Stuttgart: Stadt befürchtet, dass immer mehr E-Auto-Besitzer Kabel über Fußgängerwege legen

Die Idee des E-Auto-Besitzers in Stuttgart West war eigentlich gar nicht schlecht. Statt lange nach einer freien Ladesäule in der Stadt zu suchen und dann einen der 400 Ladepunkte über Nacht zu belegen, konnte er selbst „am eigenen Hausnetz mit 100 Prozent regenerativer Energie der Stadtwerke Stuttgart laden“, schreibt die Stuttgarter Zeitung. Laut der Stadt ist ein solches Vorgehen per Gesetz jedoch nicht erlaubt. „Bei verlegten Ladekabeln handelt es sich um eine Sondernutzung nach § 16 Straßengesetz für Baden-Württemberg, die der Genehmigungspflicht unterliegt“, heißt es da. Und weiter: „Das Verlegen von Ladekabeln im öffentlichen Verkehrsraum geht über den Gemeingebrauch der Straße nach § 13 Straßengesetz hinaus.“

Eigentlich könnte die Stadt Stuttgart im Falle des E-Auto-Besitzers Kulanz zeigen, wenn es tatsächlich nachweislich seit 2018 keine Probleme mit dem verlegten Kabel gab. Das Ordnungsamt bleibt in dieser Sache jedoch hart und auch die Stadtverwaltung weiß, dass die Menge an zugelassenen E-Autos längst nicht mehr von den verfügbaren Ladesäulen in Stuttgart gedeckt werden kann.

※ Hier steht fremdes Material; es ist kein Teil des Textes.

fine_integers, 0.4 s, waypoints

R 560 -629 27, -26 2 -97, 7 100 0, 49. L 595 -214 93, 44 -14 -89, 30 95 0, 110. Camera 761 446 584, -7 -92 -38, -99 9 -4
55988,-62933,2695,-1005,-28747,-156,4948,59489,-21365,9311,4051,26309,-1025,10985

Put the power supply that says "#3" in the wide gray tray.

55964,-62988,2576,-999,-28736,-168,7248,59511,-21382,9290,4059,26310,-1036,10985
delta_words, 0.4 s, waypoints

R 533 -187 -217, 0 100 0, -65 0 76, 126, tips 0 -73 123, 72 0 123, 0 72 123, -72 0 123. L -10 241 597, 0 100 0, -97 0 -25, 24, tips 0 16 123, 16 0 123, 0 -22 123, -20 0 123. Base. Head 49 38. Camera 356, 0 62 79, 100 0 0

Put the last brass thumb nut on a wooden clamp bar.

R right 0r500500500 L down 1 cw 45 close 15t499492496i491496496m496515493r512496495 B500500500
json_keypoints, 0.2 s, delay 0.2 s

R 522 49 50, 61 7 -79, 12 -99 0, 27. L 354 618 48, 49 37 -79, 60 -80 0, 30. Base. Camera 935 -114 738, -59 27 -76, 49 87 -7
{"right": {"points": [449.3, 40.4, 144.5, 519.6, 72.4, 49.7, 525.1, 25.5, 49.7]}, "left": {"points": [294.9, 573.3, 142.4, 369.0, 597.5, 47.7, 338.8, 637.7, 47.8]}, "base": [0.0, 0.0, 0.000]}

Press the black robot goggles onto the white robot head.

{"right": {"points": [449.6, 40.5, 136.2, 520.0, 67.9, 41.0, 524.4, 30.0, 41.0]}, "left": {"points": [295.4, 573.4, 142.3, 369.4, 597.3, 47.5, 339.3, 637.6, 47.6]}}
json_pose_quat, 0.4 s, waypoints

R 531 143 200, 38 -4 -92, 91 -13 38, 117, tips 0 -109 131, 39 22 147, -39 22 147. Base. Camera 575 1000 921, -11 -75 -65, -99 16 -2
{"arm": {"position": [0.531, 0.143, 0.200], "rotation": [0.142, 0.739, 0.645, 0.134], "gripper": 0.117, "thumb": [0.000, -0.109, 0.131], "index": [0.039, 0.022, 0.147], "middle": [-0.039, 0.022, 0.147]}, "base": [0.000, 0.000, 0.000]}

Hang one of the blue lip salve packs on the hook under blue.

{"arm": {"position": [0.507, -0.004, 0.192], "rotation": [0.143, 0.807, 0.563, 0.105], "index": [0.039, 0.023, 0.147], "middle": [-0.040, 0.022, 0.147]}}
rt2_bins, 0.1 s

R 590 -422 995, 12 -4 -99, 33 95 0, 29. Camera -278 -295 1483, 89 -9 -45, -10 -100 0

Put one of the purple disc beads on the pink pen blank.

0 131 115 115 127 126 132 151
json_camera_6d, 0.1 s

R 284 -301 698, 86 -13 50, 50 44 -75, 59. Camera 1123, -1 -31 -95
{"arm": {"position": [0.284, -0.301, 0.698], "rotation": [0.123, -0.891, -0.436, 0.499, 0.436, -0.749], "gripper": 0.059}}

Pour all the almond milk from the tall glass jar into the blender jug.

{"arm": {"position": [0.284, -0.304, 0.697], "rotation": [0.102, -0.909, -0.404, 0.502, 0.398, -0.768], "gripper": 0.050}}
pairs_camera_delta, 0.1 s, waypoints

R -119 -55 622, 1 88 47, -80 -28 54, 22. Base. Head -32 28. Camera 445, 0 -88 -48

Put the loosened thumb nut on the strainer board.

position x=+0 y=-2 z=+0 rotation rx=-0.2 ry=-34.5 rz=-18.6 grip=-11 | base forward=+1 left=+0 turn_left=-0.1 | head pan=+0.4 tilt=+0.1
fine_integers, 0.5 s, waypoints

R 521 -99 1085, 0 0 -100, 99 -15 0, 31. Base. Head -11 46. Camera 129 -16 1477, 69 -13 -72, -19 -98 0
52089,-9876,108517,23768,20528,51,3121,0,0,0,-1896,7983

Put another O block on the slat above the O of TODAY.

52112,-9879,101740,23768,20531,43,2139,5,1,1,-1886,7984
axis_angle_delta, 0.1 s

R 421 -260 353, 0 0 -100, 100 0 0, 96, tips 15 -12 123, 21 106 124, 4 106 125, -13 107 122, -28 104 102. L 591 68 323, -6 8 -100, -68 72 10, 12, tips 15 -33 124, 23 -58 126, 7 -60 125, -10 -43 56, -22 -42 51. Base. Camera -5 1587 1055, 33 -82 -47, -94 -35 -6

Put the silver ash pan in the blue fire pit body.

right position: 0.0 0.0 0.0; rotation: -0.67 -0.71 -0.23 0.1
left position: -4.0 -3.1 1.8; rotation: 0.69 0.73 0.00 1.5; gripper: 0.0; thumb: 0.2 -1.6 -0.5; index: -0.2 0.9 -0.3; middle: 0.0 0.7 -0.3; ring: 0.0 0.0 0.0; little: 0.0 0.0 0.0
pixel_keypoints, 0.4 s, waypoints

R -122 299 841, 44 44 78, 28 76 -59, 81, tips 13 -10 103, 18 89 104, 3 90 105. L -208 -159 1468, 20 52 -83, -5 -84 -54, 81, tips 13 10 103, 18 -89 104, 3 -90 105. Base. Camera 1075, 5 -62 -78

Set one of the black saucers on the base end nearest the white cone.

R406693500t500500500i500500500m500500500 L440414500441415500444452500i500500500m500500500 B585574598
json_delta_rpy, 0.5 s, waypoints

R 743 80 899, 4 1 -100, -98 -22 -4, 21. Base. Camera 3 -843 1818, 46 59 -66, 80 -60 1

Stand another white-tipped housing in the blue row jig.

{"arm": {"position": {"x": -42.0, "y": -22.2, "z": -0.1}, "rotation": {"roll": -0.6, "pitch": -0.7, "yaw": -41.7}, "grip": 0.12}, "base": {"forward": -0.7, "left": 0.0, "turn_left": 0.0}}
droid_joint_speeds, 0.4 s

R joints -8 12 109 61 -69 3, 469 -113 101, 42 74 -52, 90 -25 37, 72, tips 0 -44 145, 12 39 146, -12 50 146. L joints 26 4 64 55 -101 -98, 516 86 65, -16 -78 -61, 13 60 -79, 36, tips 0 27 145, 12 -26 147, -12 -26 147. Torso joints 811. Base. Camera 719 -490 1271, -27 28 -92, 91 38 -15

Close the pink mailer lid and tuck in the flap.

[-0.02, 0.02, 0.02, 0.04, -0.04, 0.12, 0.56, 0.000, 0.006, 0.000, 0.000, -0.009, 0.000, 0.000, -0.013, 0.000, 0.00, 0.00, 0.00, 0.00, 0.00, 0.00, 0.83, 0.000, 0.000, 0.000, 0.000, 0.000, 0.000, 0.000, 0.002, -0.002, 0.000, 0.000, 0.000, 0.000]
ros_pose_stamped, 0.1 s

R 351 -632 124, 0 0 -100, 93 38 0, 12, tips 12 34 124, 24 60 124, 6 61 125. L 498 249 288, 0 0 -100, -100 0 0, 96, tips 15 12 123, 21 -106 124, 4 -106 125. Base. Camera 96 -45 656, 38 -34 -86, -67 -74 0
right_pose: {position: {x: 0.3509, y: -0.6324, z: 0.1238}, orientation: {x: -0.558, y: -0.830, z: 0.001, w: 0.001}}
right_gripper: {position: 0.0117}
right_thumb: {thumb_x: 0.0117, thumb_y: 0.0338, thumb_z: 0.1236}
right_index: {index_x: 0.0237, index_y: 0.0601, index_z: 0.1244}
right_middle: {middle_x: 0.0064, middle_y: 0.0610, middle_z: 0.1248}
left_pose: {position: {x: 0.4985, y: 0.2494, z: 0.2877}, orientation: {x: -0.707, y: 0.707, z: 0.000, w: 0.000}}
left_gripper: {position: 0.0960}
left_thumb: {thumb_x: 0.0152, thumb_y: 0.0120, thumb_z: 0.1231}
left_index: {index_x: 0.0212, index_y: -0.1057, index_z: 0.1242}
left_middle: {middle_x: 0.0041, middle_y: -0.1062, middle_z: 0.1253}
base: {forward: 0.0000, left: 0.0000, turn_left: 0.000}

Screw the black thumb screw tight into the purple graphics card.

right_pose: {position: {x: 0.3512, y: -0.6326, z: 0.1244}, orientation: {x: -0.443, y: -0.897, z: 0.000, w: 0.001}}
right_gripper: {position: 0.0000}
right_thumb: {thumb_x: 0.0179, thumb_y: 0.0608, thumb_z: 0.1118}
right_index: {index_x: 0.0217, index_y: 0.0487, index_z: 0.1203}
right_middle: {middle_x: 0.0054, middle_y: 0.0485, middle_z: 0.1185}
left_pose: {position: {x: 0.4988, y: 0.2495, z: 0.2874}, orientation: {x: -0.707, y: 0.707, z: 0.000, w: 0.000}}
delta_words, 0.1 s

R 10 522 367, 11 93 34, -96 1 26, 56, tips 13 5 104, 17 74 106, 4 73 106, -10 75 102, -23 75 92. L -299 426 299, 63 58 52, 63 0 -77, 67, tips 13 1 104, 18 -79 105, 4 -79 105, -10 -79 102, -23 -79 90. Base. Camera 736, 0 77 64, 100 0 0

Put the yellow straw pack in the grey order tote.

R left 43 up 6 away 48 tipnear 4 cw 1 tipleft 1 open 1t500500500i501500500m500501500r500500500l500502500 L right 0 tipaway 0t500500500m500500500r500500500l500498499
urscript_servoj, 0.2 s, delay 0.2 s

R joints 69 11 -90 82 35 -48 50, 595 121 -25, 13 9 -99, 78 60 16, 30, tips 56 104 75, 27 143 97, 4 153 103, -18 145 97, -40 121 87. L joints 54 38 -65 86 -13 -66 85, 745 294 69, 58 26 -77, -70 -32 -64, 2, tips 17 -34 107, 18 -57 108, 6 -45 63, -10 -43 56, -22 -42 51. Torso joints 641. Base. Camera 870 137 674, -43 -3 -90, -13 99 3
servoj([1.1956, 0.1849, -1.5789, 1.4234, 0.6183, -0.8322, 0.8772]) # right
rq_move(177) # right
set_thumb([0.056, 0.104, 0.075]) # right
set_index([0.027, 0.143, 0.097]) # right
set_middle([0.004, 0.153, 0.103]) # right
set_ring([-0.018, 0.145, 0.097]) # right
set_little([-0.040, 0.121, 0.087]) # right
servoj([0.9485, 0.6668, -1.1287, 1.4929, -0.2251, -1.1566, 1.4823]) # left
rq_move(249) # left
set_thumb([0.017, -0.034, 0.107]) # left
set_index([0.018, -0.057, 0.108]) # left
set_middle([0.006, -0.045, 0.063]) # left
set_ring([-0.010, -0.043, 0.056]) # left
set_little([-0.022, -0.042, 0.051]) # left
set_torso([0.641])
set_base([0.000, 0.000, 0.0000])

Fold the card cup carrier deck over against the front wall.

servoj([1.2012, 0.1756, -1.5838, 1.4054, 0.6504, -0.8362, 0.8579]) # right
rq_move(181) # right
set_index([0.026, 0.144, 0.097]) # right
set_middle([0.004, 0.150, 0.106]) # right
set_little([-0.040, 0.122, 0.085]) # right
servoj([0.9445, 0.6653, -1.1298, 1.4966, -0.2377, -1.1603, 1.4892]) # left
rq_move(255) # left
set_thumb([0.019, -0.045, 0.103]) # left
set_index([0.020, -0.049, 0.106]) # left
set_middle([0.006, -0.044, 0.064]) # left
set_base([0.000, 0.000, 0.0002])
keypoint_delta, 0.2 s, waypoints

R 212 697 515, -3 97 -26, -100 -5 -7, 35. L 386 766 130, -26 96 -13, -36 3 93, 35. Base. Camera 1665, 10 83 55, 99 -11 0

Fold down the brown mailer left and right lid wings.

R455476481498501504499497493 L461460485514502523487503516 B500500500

Deshalb befürchtet die Verwaltung, dass die Lademöglichkeit des E-Auto-Besitzers aus Stuttgart West zur Mode werden könnte. „Aufgrund der Zunahme der zugelassenen Elektrofahrzeuge ist davon auszugehen, dass die Anzahl der verlegten Ladekabel über Gehwege und Straßen, gerade in der dicht besiedelten Innenstadt mit überwiegend Mehrfamilienhäusern, übermäßig ansteigen wird“, sagte ein Sprecher. „Diese stellen eine erhöhte Stolpergefahr für Verkehrsteilnehmer dar. Aus Gründen der Verkehrssicherheit und der Barrierefreiheit ist es nicht gestattet, ein privates Ladekabel über den Gehweg zu verlegen oder zu spannen, um ein Elektrofahrzeug aufzuladen.“ Der E-Auto-Fahrer musste aufgrund seiner Ladeidee bereits ein Bußgeld von 178,50 Euro zahlen.